At the time everybody was still secretly terrified that there might easily be a second, even more terrible global war. In Australia it was the year of ‘living
On the Beach’ and it was not until the first anniversary of the World catastrophe approached that people began to get used to the idea that they were not all going to die of radiation poisoning.
Well, not soon, anyway...
Chapter 18 | Treading Water
Thursday 14th February 1963
Government House, Cheltenham
If the United Kingdom Interim Emergency Administration had had a Chancellor of its Exchequer – or rather, had had an ‘Exchequer’, that was – the man who had held the post of Economic Secretary to the Treasury[69] on the evening of Saturday 27th October 1962, might have been ‘it’. Might being the operative word because although the Economic Secretary was the man specifically responsible for the answering of written and oral Parliamentary questions, and theoretically, also for the drawing up of regulations, statutory orders, the probity of financial institutions, and for advising other Treasury Ministers on economic policy, he was not responsible for actually ‘making policy’. In other words the job of Economic Secretary was one of those jobs that ‘somebody had to do’, a rite of passage, a test a candidate for high office simply had to pass if he was ever to ascend the greasy pole of political life.
Edward Dillon Lott du Cann had not been the worst Economic Secretary in living memory in his relatively short – war-abbreviated – stint at the Treasury but neither had he set the world on fire.

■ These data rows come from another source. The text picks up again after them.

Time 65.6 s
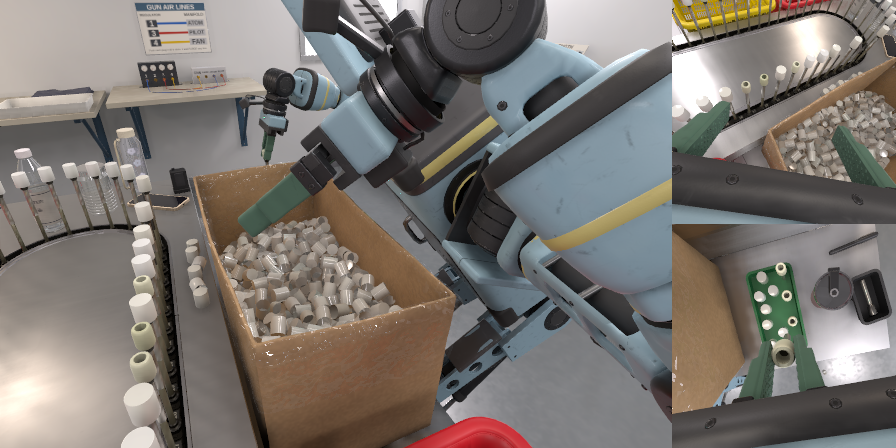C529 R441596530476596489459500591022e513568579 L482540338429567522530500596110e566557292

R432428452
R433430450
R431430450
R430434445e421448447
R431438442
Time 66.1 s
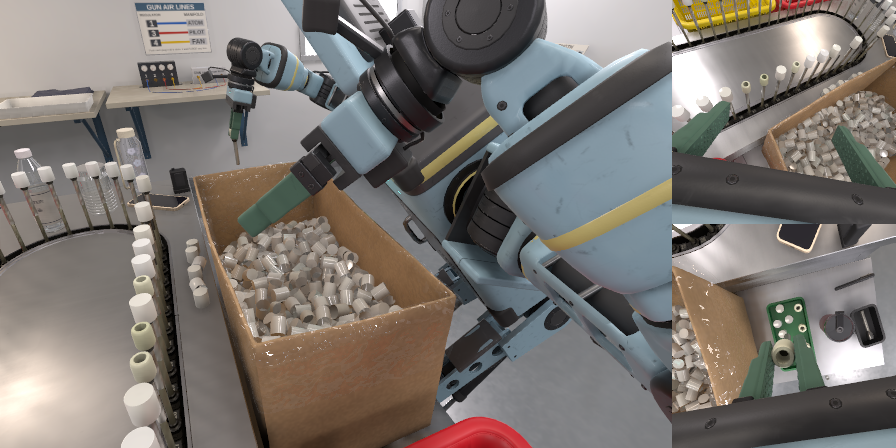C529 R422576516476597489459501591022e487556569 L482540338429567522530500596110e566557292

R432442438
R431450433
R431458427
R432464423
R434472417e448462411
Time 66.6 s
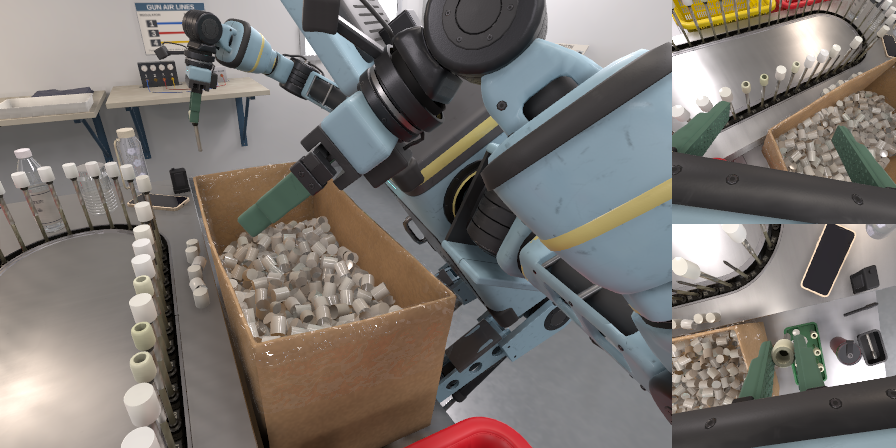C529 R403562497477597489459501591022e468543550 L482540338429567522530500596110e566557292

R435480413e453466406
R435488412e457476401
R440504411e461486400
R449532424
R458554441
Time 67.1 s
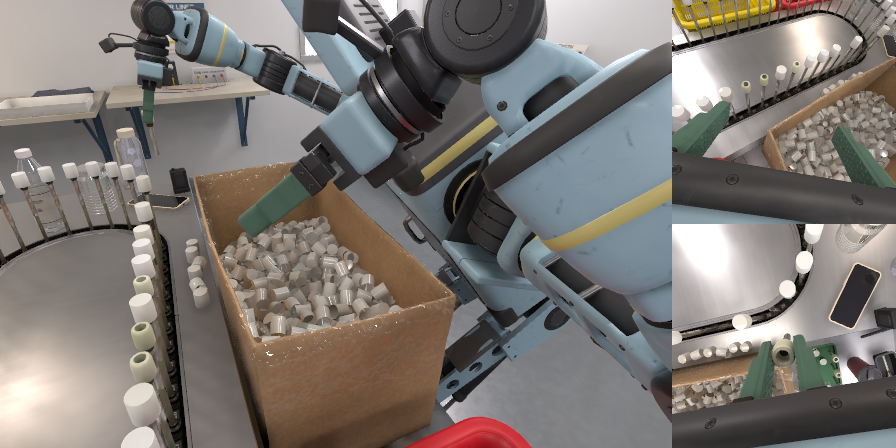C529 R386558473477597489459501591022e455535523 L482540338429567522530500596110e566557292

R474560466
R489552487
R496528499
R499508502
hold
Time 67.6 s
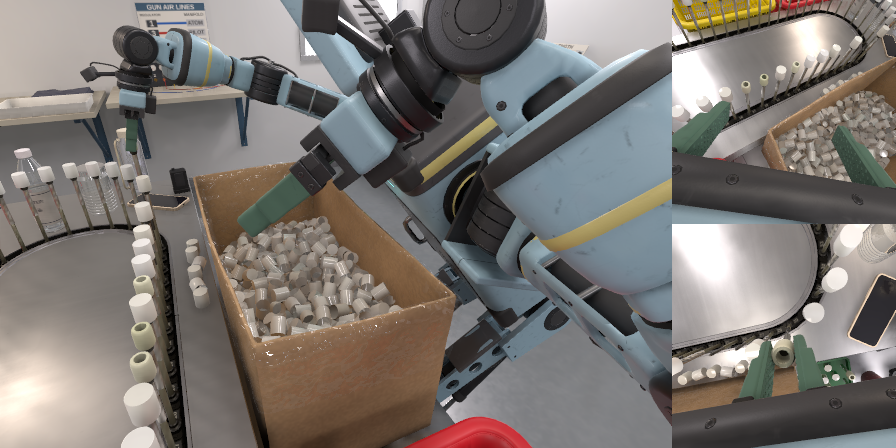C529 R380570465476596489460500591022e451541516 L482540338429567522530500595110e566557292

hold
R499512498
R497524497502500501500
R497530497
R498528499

It did not help that all and sundry knew that he was a businessman first and politician second, and that Edward Heath had never really had a great deal of time for the man.
Du Cann was ‘slippery’, the Prime Minister had concluded years before when he was still Chief Whip, and even in the fifties he had suspected that sooner or later that the Honourable Member of Parliament for Taunton - with his large coterie of ‘City friends’ - would become a liability. Others found the thirty-eight year old Oxford educated friend of the author Kingsley Amis[70] and former Second World War motor torpedo boat commander a charming, accomplished ‘operator’.